I have done a little searching in the library, and I have found references for some previous calculations that are essentially the same as the ones I did for the equivalent diameters of rectangular cross section conductors.

The basic transformation for the self impedance equivalent diameter was written down in 1929 by W.G. Bickley, Two Dimensional Problems Concerning a Single Closed Boundary, Phil. Tran. 228A, 235 (1929). He describes the conformal mapping and the result but doesn't actually write down the result.

Seymour B. Cohn, Problems in Strip Transmission Lines, IRE Transactions on Microwave Technology and Techniques, 3, 119 (1955), uses the result for the self impedance equivalent diameter to calculate the equivalent resistance diameter by taking the derivative numerically. He apparently thought the analytic calculation was too difficult, but that obviously isn't true since I was able to do it. The Bickley result had apparently been reinvented and tabulated by C. Flammer for a Stanford Research Institute report. Cohn was also at the Stanford Research Institute so he had easy access to this report. Most of these reports were not publically available since they were generally done under contract. Cohn also cites (his reference 8) that the results were published by N. Marcuvitz, Waveguide Handbook, M.I.T. Radiation Laboratory Series, Vol. 10, McGraw-Hill, 1951. Sure enough, the elliptic function results for the self impedance diameter are calculated for the effective diameter of rectangular cross section obstructions in waveguides.

You can verify that Cohn's graphs of the two effective diameters are the same as the ones I calculated. His d₀ graphed in figure 2 is my d_self . By looking at his Eq. 19 for the attenuation of microstrip with a rectangular cross section conductor,

$\displaystyle\alpha_{c}^{}$ = $\displaystyle{\frac{R_s}{2 \pi Z_0 b}}$ $\displaystyle\left [ 1 + \frac{b}{d_0} \left ( \frac{\partial d_0}{\partial w} + \frac{\partial d_0}{\partial t} \right ) \right]$ (1)

and comparing the second term to the attenuation for a circular conductor with uniform current distribution, you can see that his effective resistive diameter is

d_resistance = $\displaystyle{\frac{d_0}{ \frac{\partial d_0}{\partial w} + \frac{\partial d_0}{\partial t}}}$ . (2)
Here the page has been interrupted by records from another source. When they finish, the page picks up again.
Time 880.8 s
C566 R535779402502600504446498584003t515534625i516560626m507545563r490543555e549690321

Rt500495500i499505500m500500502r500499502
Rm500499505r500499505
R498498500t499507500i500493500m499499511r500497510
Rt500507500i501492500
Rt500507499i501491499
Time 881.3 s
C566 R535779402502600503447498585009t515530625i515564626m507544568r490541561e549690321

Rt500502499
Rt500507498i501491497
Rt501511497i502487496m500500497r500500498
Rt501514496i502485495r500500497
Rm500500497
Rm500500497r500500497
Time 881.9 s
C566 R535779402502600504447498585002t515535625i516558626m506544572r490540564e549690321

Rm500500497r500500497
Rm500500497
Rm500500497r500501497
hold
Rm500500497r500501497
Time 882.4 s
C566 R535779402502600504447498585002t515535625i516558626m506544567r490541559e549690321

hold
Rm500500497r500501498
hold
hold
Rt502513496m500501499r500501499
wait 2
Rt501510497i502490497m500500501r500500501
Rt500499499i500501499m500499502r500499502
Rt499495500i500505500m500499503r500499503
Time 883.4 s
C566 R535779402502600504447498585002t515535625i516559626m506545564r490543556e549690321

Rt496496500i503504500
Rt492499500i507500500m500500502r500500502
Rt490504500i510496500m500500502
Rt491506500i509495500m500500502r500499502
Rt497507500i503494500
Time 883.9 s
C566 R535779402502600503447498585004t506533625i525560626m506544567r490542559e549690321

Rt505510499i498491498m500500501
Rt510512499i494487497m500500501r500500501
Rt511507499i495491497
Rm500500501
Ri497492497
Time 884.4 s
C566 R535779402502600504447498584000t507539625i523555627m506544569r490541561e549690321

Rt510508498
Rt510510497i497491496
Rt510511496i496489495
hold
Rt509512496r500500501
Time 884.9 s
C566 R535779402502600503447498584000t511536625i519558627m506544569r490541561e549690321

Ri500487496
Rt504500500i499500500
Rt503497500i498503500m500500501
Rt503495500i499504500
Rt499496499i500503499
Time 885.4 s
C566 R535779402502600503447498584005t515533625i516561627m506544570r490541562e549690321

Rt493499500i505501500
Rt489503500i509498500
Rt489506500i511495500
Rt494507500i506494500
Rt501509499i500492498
This is analytically the same as my result for d_resistance . It is harder to use than my result since carrying out these derivatives is a little tricky.

Cohn's graph in figure 4 is therefore the ratio d₀/d_resistance . Here's a quick comparison of my calculations and Cohn's results showing they are identical to the extent I can read the graphs.

t/w = d''/d' Figure 2 my d_self Figure 4. Figure 2/Figure 4 my d_resistance

1.0 1.18 1.18 1.18 1.0 1.0

0.5 0.875 0.875 1.195 0.732 0.732

0.2 0.672 0.672 1.256 0.535 0.535

0.1 0.595 0.595 1.330 0.447 0.449

0.05 0.55 0.553 1.412 0.390 0.391

So the results I derived were in no way new.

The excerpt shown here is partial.